Diabetes mellitus is one of the risk factors for delayed gastric emptying. In our study group, eight patients had diabetes mellitus for > 10 years. But the gastric volume was observed to be < 1.5 ml/kg in all of them. Some studies also found no association between gastric volume and diabetes [22, 23]. However, Sabry et al. [24] observed that the antral cross-section and predicted gastric volume was higher in diabetic patients as compared to non-diabetic patients in semi-sitting and also in right lateral position and a positive correlation was observed between aspirated volume from the nasogastric tube and antral cross-sectional area in both supine and right lateral position.
A reduction in motor activity of the stomach, small intestine, and colon has been reported in hypothyroid patients, causing a significant reduction in gastric emptying. There were five patients among our total study group who were hypothyroid for more than 4 months, and GRV was observed to < 1.5 ml/kg. Although a study conducted by Yaylali et al. determined that there was delayed esophageal emptying and the esophageal transit time was extended (50.5 s) in a hypothyroid patient [9].
Kaufman et al. analyzed the role of opiate receptors in the regulation of colonic transit. It was observed that morphine caused slower filling at 2 h, with increased retention at 44 h as compared with saline [12]. In our study, one patient had a history of chronic use of morphine with a gastric volume of < 1.5 ml/kg. The number of patients on chronic opioid medicines in our sample size is insufficient to make a statistical inference.
Other risk factors for delayed gastric emptying are duodenal ulcer, post-pylorus preserving pancreaticoduodenectomy, Parkinson’s disease, and patient on drugs such as tapentadol, oxycodone, and amitriptyline. Many reports have determined a positive correlation between the above-mentioned risk factors and delayed gastric emptying [7, 8, 10, 11, 13].

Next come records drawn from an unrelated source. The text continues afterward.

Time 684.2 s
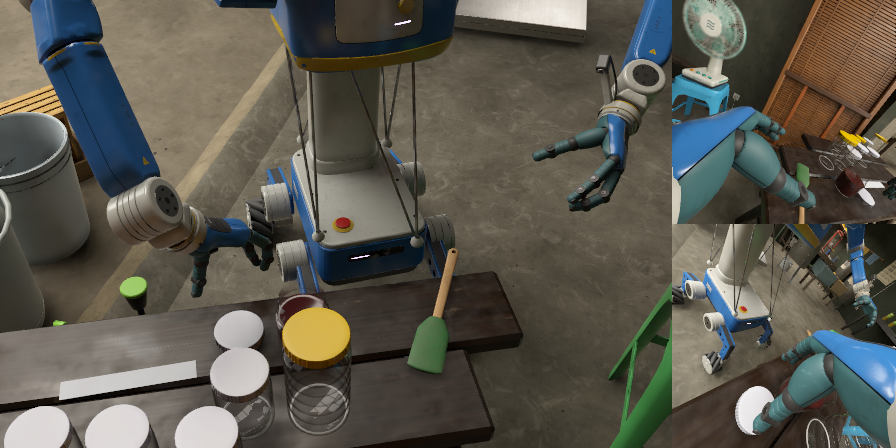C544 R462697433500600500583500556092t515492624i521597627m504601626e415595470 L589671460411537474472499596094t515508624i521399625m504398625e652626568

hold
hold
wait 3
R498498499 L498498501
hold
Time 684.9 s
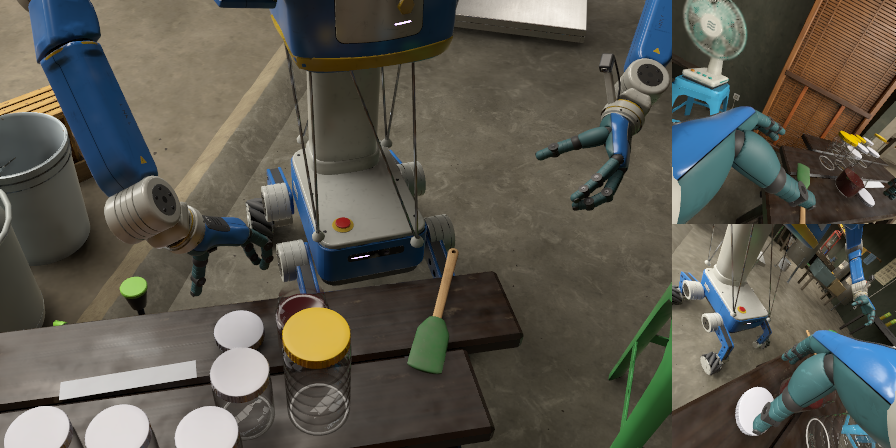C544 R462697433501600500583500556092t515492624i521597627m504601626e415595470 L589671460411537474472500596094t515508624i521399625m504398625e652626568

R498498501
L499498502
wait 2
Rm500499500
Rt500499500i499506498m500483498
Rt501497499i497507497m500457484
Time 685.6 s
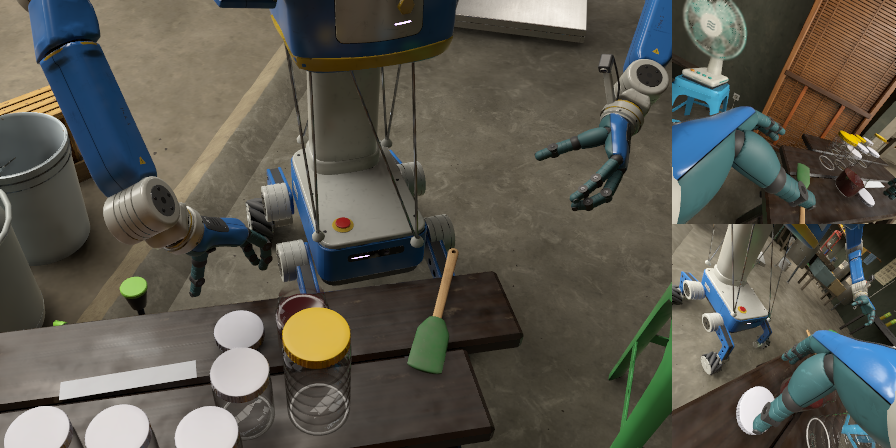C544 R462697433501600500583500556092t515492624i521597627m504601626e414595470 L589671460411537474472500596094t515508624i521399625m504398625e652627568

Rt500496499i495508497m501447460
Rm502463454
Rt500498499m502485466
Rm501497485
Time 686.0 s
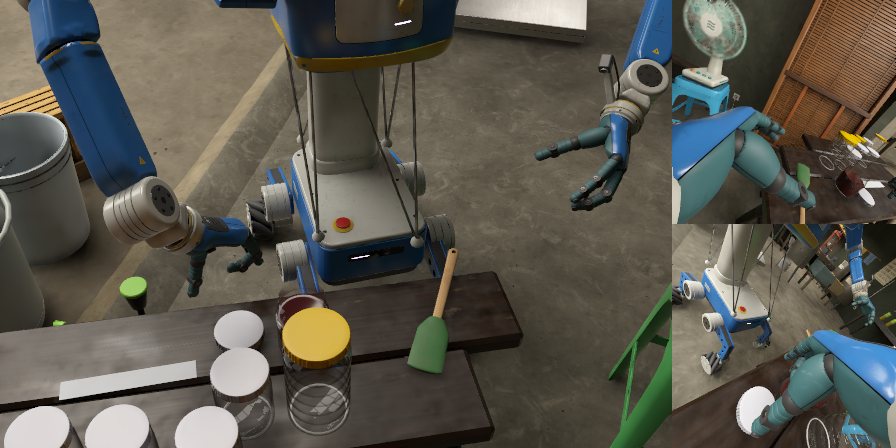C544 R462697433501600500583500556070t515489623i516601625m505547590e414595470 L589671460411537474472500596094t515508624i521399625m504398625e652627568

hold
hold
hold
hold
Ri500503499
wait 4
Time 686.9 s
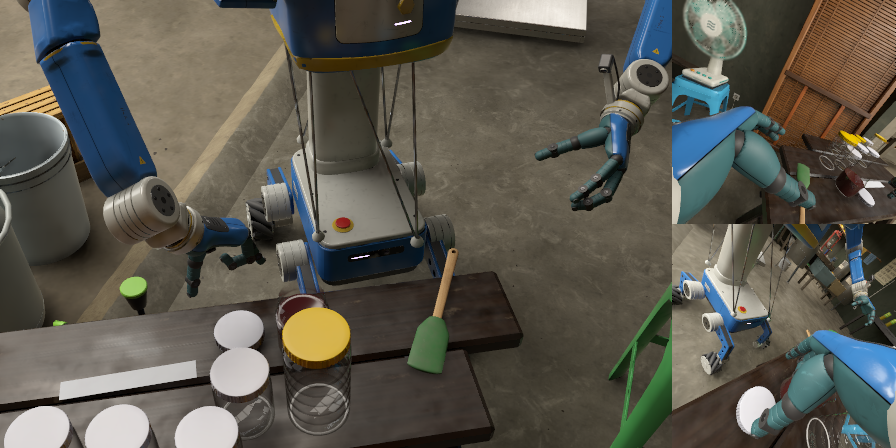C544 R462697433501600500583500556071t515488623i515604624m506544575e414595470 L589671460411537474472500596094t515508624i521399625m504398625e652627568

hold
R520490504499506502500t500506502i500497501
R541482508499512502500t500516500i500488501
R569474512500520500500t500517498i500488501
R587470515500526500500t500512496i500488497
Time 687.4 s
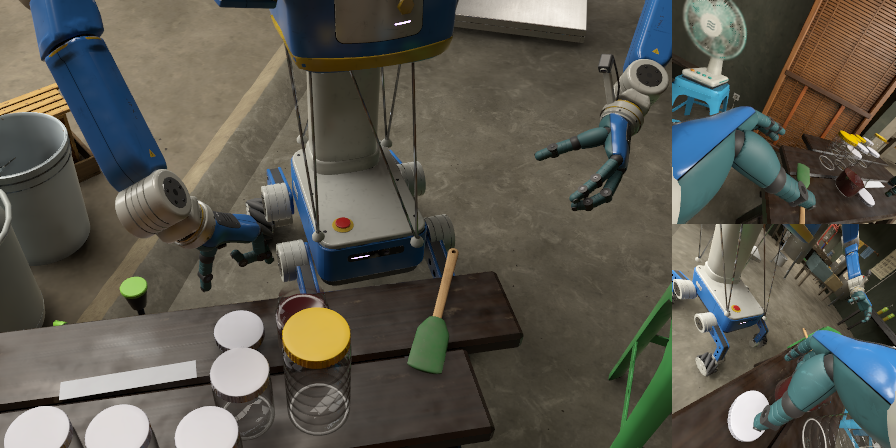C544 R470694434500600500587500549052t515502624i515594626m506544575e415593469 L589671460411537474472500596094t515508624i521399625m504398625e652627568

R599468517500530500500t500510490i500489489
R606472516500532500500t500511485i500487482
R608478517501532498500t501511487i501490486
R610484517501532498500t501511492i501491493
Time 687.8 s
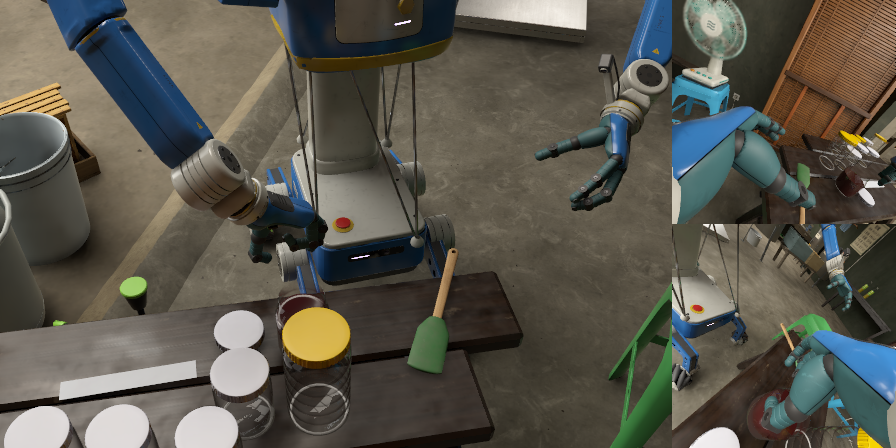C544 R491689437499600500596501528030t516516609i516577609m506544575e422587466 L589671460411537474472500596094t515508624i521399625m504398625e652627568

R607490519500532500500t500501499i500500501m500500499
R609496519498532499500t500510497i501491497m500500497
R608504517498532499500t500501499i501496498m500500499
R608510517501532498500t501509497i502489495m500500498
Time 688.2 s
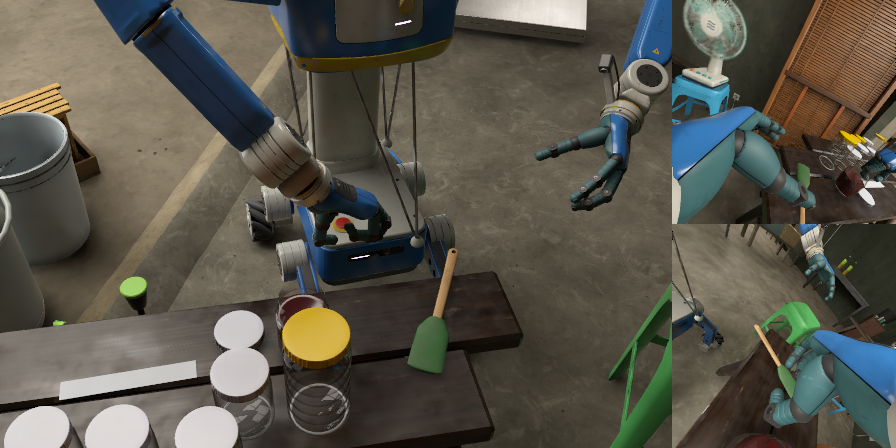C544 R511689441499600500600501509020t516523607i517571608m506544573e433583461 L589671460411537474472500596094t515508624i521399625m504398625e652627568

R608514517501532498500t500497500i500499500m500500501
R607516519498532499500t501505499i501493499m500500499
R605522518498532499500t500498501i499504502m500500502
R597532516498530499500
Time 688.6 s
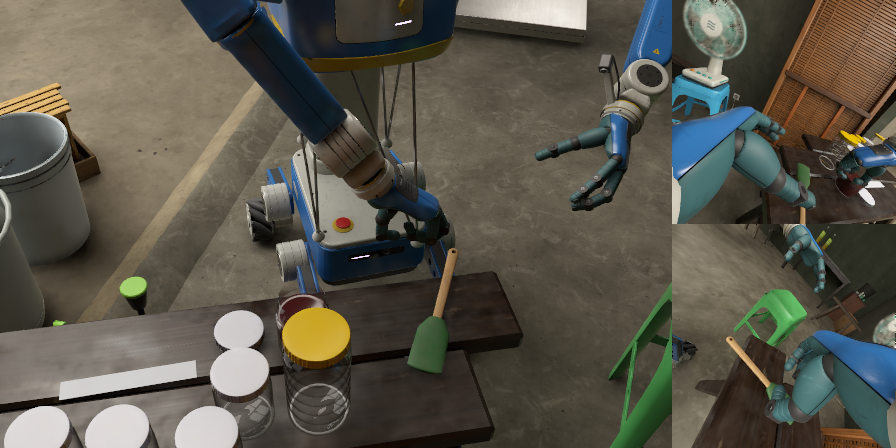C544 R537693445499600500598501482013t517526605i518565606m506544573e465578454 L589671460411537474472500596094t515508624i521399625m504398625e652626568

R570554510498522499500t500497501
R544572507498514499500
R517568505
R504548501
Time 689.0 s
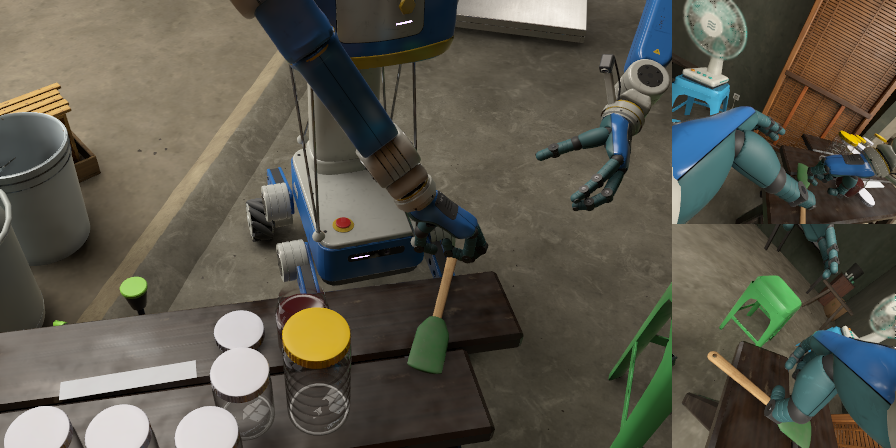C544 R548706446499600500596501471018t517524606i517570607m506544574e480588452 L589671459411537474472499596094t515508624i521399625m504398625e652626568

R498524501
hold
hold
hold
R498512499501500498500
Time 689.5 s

There were some limitations in this study. We did not measure the CSA in the right lateral position which is most sensitive for picking up gastric volume. Further research is required in larger groups or groups with specific risk factors to determine any significant association with gastric residual volume. The current fasting guidelines are adequate for elective surgeries, but the group with risk factors for gastroparesis needs to be studied to find a significant association with increased gastric residual volume.
Conclusion
Ultrasound assessment of preoperative gastric volume is an effective screening tool in patients and can become a standard of care, especially in patients prone to gastroparesis, as it would certainly help to determine individual risk and subsequent prophylactic strategy. Even though for elective surgeries the current fasting guidelines are adequate, these findings cannot be extrapolated to patients with risk factors for high gastric residual volume where further studies need to be performed.